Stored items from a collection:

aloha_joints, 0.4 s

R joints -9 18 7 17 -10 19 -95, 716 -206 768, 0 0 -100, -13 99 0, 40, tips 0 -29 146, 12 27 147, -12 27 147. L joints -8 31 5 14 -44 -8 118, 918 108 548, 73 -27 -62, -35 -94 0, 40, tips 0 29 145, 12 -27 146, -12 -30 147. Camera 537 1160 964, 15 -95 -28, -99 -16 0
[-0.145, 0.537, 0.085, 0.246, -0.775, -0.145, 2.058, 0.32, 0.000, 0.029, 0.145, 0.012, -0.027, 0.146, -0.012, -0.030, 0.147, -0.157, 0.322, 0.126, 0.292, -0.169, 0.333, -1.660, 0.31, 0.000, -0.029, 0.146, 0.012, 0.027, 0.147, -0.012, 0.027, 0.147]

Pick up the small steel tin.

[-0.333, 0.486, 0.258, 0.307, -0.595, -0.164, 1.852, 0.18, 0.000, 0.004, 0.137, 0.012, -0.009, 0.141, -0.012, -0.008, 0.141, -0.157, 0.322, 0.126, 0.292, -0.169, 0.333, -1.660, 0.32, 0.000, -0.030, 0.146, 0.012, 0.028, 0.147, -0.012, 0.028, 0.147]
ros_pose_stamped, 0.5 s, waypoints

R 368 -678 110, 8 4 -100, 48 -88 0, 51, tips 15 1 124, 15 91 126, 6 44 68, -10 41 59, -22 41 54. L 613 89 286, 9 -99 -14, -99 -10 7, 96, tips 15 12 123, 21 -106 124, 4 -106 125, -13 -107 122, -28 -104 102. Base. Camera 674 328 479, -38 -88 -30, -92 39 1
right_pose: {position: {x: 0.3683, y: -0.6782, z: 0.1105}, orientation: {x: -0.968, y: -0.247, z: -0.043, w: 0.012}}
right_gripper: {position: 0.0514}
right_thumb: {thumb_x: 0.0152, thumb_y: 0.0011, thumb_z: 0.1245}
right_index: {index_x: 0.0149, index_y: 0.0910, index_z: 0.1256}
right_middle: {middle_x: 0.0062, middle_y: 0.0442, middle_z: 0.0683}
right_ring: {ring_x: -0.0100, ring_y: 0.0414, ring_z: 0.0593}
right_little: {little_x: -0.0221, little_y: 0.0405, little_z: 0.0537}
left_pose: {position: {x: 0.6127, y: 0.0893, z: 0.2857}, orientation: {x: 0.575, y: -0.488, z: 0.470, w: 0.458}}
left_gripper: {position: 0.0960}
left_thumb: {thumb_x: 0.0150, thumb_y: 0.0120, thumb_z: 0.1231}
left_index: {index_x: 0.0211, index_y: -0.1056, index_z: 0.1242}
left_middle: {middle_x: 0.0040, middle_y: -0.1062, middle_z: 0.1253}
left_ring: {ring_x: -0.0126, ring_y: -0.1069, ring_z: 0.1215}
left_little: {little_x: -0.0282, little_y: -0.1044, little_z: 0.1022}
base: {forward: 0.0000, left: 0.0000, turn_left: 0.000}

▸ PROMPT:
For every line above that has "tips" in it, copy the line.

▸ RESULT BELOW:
R joints -9 18 7 17 -10 19 -95, 716 -206 768, 0 0 -100, -13 99 0, 40, tips 0 -29 146, 12 27 147, -12 27 147. L joints -8 31 5 14 -44 -8 118, 918 108 548, 73 -27 -62, -35 -94 0, 40, tips 0 29 145, 12 -27 146, -12 -30 147. Camera 537 1160 964, 15 -95 -28, -99 -16 0
R 368 -678 110, 8 4 -100, 48 -88 0, 51, tips 15 1 124, 15 91 126, 6 44 68, -10 41 59, -22 41 54. L 613 89 286, 9 -99 -14, -99 -10 7, 96, tips 15 12 123, 21 -106 124, 4 -106 125, -13 -107 122, -28 -104 102. Base. Camera 674 328 479, -38 -88 -30, -92 39 1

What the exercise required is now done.